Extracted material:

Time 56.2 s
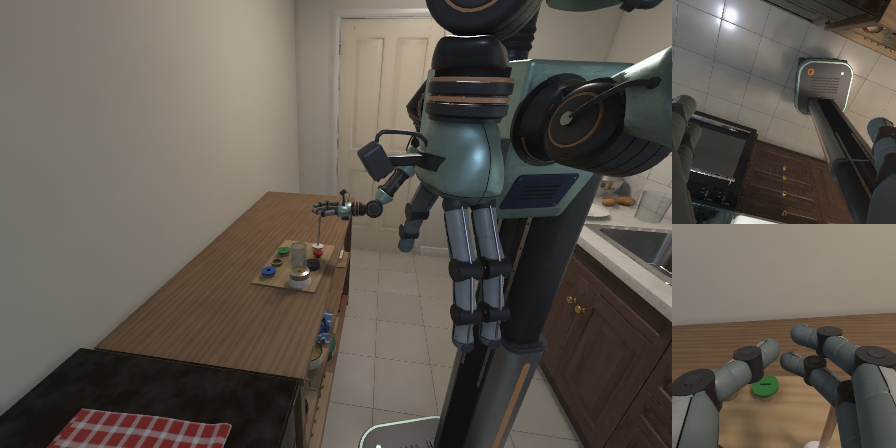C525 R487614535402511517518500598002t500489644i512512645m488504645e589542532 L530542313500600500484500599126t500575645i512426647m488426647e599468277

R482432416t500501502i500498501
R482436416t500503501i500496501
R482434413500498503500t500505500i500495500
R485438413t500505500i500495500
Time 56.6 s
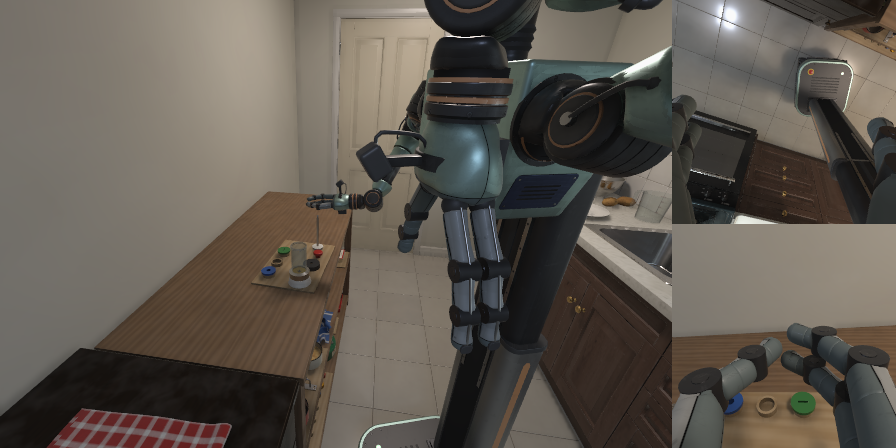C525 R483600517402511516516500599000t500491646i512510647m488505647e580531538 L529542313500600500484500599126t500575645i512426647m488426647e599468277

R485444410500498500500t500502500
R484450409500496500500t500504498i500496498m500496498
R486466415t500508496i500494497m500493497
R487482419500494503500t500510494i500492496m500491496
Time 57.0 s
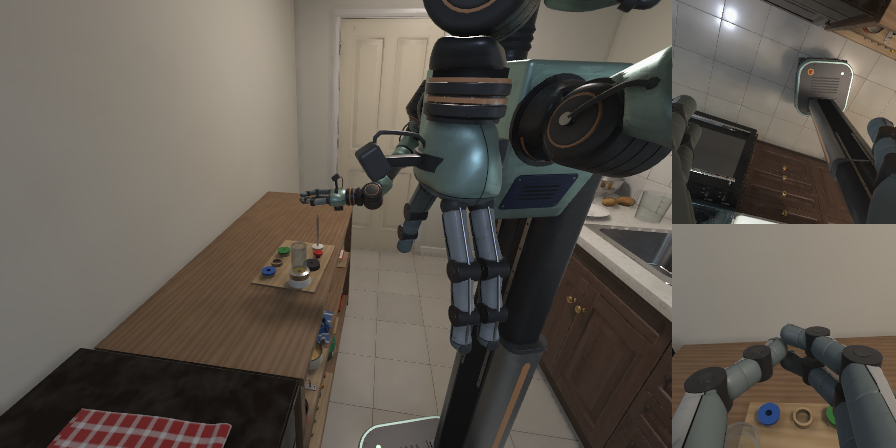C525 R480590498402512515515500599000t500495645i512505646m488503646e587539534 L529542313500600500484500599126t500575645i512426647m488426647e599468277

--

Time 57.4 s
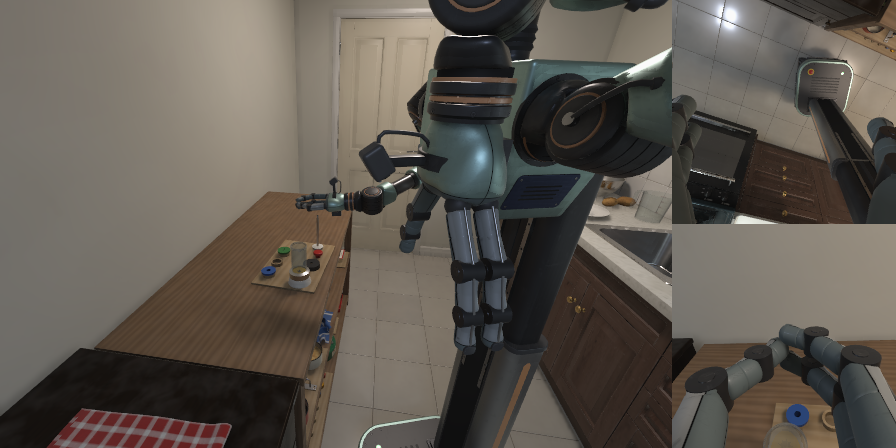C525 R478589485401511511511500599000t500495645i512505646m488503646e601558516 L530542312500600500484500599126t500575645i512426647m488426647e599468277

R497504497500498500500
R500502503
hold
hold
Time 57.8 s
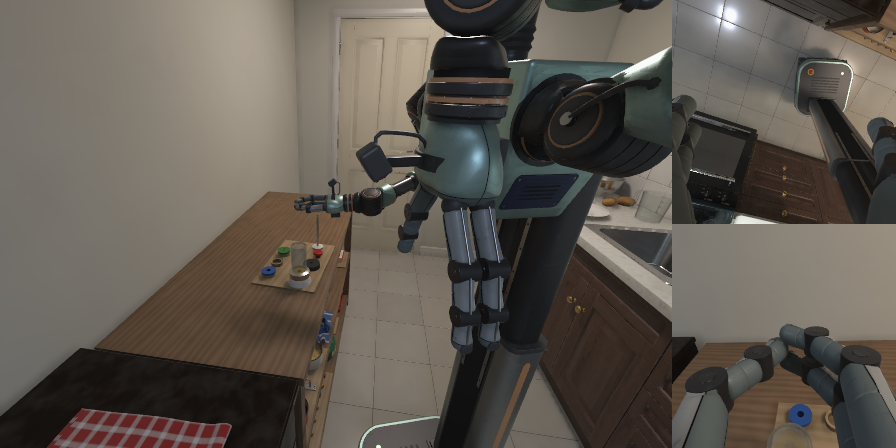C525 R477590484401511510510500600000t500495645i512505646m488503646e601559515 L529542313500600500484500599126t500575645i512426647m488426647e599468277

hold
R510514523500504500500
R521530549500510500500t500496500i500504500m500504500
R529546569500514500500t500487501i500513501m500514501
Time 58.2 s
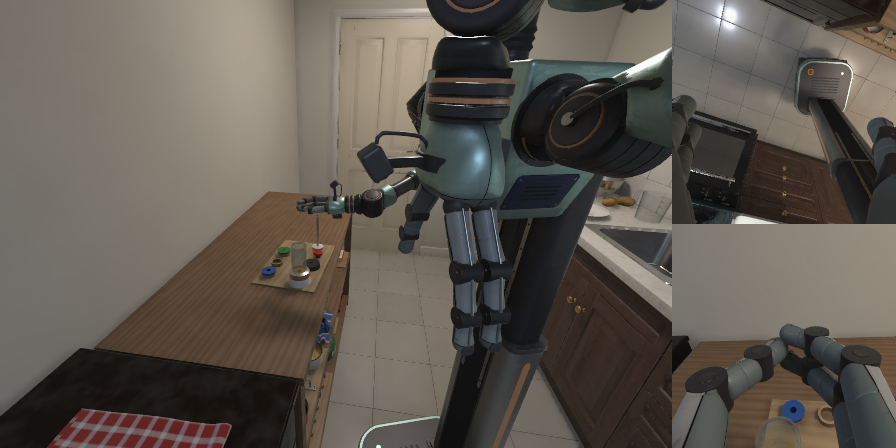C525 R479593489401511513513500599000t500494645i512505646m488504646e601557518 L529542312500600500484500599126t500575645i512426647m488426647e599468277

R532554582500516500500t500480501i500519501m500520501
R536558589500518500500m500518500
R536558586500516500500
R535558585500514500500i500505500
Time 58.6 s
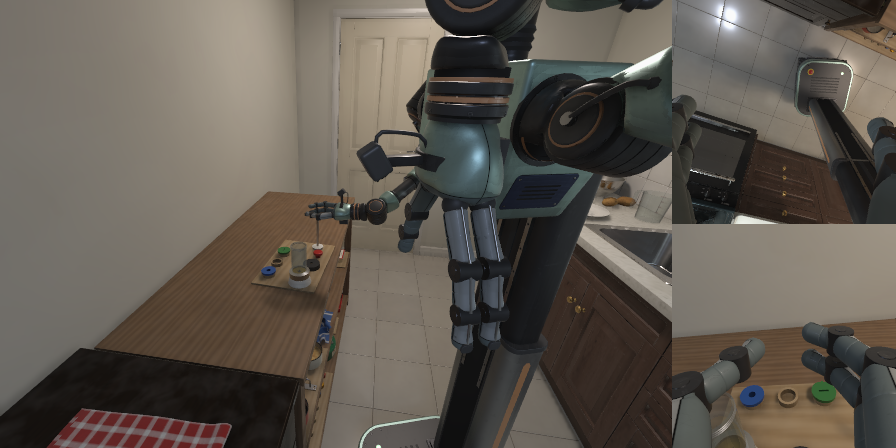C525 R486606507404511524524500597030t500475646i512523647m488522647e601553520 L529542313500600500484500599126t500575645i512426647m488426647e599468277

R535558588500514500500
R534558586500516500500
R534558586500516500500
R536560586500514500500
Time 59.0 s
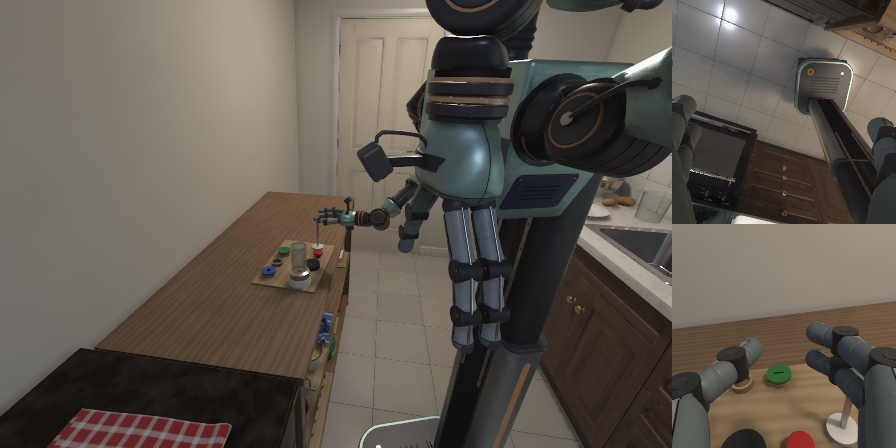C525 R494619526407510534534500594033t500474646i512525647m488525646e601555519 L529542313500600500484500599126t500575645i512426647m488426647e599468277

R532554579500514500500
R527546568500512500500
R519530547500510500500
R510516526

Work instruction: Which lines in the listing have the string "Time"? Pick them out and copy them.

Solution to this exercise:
Time 56.2 s
Time 56.6 s
Time 57.0 s
Time 57.4 s
Time 57.8 s
Time 58.2 s
Time 58.6 s
Time 59.0 s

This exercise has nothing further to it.